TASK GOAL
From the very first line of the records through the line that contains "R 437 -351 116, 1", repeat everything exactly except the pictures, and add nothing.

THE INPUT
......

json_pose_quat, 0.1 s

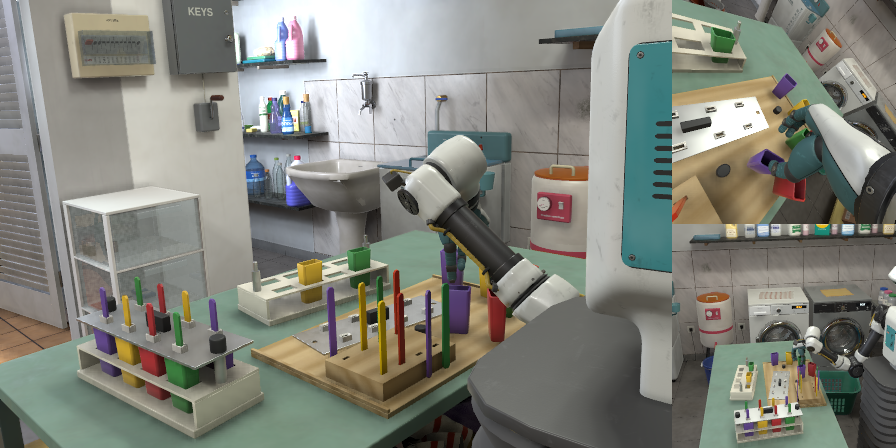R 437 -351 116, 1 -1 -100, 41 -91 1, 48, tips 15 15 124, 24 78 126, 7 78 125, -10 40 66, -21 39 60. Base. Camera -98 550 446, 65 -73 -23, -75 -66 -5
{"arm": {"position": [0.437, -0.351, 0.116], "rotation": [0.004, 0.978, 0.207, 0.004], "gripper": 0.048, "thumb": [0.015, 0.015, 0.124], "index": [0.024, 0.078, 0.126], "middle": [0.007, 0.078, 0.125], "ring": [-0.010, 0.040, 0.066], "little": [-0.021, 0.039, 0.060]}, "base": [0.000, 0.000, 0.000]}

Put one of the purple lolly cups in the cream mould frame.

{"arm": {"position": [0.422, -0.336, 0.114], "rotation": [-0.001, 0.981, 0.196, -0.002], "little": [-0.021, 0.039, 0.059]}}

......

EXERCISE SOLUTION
json_pose_quat, 0.1 s

R 437 -351 116, 1 -1 -100, 41 -91 1, 48, tips 15 15 124, 24 78 126, 7 78 125, -10 40 66, -21 39 60. Base. Camera -98 550 446, 65 -73 -23, -75 -66 -5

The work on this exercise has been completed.